Título: Governo investiga esquema de fraude na importação de equipamentos
Autor: Galvão, Arnaldo
Fonte: Valor Econômico, 17/10/2007, Brasil, p. A2

O governo anunciou ontem a desmontagem de um bilionário esquema de sonegação em importações que envolve várias empresas. Entre as companhias investigadas pela Receita Federal está a Cisco do Brasil, controlada pela gigante americana Cisco Systems, que atua no mercado de redes de telecomunicação corporativa. As autoridades estimaram que, nos últimos cinco anos, houve sonegação de aproximadamente R$ 1,5 bilhão na entrada fraudulenta de produtos estrangeiros calculados em US$ 500 milhões.

Como os mandados de prisão e apreensão foram expedidos pela Justiça em processos sigilosos, o nome da multinacional e das outras empresas não foi divulgado oficialmente. Fontes do Ministério da Fazenda, contudo, confirmaram que a Cisco está entre as companhias investigadas. Na divulgação dos resultados do quarto trimestre fiscal, encerrado em 28 de julho, o lucro líquido da Cisco Systems foi de US$ 1,93 bilhão, contra US$ 1,54 bilhão do mesmo período do ano fiscal passado.

Por meio da assessoria de imprensa, a direção da Cisco do Brasil limitou-se a informar que " está colaborando com as investigações " , mas não confirmou que o presidente da empresa no país, Pedro Ripper, estaria entre os 40 presos na Operação Persona.

O balanço da Operação Persona, divulgado ontem por representantes da Receita Federal, da Polícia Federal e do Ministério Público Federal, informou que 40 pessoas foram presas em Campinas, Ilhéus, Rio, Salvador, São Paulo e Santos. Nesse grupo estão diretores e o presidente da Cisco do Brasil e seis auditores fiscais, segundo o governo. Ainda de acordo com esse balanço, um escritório de advocacia especializado em direito internacional e financeiro, com sede no Panamá, criava e administrava empresas de fachada localizadas nos paraísos fiscais das Bahamas, Ilhas Virgens Britânicas e Panamá. Os dirigentes dessas empresas eram " laranjas " , pessoas que emprestam seus nomes e não têm patrimônio.

Além das prisões, as diligências apreenderam dinheiro (US$ 290 mil e R$ 240 mil), mercadorias avaliadas em US$ 10 milhões, um jato executivo e 18 veículos.

O coordenador-geral de Pesquisa e Investigação da Receita, Gerson Schaan, explicou que o esquema usava uma rede de empresas fictícias para ocultar os reais beneficiados na importação do produtos da empresa que liderava o esquema.
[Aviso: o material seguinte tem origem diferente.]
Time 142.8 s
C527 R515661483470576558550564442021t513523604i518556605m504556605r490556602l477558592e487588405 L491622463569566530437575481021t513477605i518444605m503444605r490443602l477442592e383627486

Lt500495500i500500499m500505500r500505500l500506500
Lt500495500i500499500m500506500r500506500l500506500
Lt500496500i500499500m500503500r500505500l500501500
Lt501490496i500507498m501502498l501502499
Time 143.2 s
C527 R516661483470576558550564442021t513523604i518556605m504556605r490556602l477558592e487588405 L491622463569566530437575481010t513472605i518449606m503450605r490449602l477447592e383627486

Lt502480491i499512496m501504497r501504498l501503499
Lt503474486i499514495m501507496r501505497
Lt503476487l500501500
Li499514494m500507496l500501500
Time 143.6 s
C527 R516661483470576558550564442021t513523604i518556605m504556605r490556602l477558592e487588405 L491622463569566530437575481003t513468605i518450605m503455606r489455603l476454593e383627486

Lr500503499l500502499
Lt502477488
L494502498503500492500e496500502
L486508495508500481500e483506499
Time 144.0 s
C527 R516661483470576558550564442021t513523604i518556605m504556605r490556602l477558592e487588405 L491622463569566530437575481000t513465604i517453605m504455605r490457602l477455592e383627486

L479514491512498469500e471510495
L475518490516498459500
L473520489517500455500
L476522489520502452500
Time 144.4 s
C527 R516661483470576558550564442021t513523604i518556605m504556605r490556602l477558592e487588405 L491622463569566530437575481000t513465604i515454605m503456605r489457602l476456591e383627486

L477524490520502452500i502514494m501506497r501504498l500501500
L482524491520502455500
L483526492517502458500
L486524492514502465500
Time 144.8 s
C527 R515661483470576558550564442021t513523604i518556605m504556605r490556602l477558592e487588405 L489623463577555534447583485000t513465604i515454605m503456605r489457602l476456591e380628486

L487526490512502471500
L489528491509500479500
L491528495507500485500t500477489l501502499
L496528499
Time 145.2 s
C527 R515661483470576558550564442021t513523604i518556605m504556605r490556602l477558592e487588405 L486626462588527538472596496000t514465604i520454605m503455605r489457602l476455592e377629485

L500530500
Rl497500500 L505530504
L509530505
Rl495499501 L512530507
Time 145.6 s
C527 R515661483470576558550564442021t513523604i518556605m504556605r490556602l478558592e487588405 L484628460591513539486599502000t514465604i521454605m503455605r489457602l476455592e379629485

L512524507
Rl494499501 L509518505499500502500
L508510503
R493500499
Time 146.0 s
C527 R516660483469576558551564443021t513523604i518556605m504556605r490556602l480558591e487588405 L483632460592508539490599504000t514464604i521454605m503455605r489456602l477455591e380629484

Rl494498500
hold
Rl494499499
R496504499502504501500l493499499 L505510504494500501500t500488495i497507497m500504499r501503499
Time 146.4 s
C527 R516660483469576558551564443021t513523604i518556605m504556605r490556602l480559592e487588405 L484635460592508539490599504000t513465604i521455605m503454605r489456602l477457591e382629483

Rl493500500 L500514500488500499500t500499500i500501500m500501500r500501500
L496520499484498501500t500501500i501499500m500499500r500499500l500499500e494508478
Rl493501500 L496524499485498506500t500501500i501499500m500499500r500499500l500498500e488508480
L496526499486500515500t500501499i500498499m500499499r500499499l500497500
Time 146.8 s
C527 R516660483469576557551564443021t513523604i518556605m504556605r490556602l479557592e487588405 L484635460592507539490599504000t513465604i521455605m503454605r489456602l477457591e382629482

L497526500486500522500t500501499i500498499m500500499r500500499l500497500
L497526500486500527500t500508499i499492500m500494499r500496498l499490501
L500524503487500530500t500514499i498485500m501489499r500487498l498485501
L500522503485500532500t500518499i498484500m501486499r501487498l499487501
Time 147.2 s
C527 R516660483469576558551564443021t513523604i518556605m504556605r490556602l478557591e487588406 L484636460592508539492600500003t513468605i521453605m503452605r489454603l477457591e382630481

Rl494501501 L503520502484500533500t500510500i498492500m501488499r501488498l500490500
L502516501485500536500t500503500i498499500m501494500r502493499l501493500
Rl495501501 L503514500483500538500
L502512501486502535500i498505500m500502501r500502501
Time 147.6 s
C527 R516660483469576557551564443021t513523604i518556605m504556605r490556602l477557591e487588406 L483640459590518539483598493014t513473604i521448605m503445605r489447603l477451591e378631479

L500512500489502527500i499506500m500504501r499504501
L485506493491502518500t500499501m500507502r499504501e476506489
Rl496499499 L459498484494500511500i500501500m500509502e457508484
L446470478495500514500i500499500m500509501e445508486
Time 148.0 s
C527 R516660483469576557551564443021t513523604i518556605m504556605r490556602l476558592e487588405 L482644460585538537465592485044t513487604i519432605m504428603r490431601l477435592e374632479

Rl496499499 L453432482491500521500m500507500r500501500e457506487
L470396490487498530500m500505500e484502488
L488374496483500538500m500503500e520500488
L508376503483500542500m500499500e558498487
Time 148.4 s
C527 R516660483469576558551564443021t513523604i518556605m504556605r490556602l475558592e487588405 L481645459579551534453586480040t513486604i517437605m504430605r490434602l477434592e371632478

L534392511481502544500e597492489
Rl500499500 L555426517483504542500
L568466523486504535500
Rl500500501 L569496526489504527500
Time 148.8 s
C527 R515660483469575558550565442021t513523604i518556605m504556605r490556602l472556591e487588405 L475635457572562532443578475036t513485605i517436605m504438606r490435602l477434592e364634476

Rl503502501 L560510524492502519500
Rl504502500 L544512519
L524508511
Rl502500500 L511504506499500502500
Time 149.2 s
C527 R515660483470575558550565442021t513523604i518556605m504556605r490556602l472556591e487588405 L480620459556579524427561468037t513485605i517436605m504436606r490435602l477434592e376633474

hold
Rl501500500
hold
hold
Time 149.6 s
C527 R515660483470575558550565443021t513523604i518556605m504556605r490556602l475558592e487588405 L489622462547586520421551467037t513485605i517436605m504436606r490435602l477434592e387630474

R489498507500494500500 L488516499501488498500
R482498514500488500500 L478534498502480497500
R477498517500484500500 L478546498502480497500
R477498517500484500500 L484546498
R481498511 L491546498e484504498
Com a sonegação, os bens eram vendidos pelo mesmo preço cobrado no exterior. Dessa maneira, os softwares eram superfaturados e os equipamentos das redes de telecomunicação corporativa eram subfaturados em até 70%. O plano era esse porque não há incidência de imposto de importação sobre softwares e a alíquota média sobre esse tipo de equipamento é de 10%. Além disso, as notas fiscais indicavam a passagem das mercadorias pelo pólo de informática de Ilhéus, mas elas eram despachadas dos EUA para São Paulo.

As investigações basearam-se em quebras de sigilo telefônico e bancário e foram iniciadas há dois anos a partir de informações de uma pessoa que trabalhou em uma das empresas envolvidas. Além de tributos federais (imposto de importação e IPI), também houve sonegação de ICMS. As autoridades americanas foram informadas sobre o interesse na prisão de cinco brasileiros que moram naquele país. Segundo a delegada da Polícia Federal, Erika Tatiana Nogueira, grandes empresas instaladas no Brasil compraram esses bens fabricados sob encomenda nos Estados Unidos, mas ainda não ficou provado que elas sabiam das fraudes nas importações.

Schaan ainda comentou que parte das empresas flagradas na Operação Persona em Ilhéus foram investigadas na Operação Dilúvio que, em agosto de 2006, desvendou outro grande esquema de sonegação no comércio exterior.

O ministro da Justiça em exercício, Luiz Paulo Barreto, afirmou que reduzir a concorrência desleal é mais importante que prender pessoas. " Desmantelamos um esquema poderoso de importação irregular " , disse. Apesar de 40 terem sido presos na madrugada de ontem, a Justiça determinou a prisão temporária de 44 acusados.